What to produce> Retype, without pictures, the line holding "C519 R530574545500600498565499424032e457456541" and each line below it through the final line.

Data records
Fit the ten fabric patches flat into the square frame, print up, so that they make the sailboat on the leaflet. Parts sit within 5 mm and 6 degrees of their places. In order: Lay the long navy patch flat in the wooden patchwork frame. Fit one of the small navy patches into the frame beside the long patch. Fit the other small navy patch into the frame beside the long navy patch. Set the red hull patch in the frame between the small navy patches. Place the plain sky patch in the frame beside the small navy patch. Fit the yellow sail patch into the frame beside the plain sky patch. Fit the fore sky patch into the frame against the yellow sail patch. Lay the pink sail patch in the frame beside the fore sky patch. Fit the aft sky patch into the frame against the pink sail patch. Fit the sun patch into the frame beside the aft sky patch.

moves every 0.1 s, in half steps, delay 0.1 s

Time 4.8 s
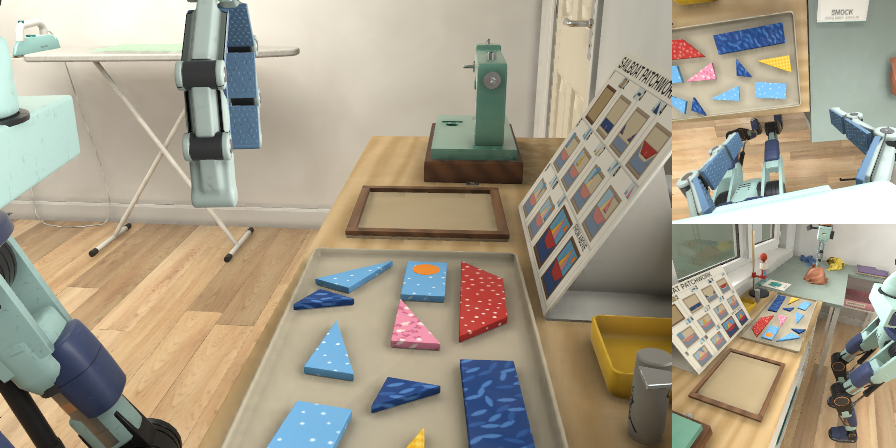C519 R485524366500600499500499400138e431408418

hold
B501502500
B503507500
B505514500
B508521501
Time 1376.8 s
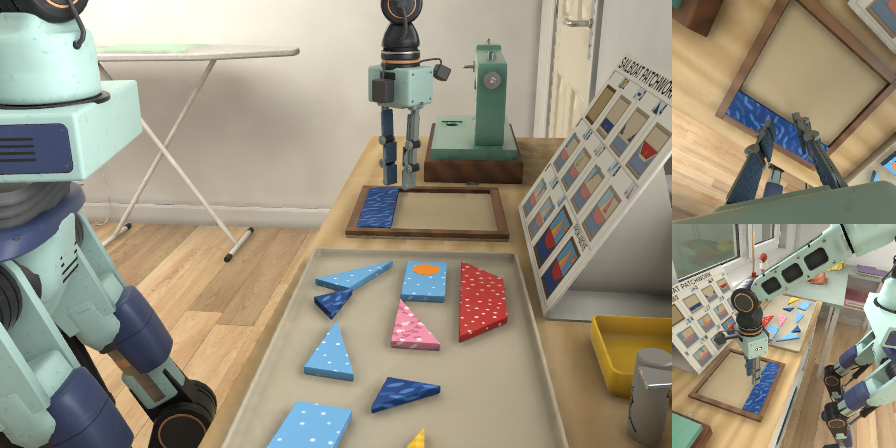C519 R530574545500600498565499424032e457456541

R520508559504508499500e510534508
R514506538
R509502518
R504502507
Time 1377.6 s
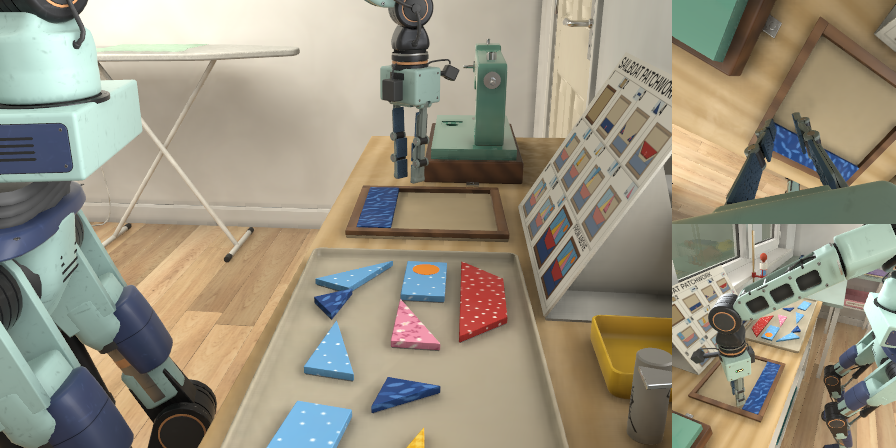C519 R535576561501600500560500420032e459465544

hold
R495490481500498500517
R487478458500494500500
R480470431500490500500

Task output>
C519 R530574545500600498565499424032e457456541

R520508559504508499500e510534508
R514506538
R509502518
R504502507
Time 1377.6 s
C519 R535576561501600500560500420032e459465544

hold
R495490481500498500517
R487478458500494500500
R480470431500490500500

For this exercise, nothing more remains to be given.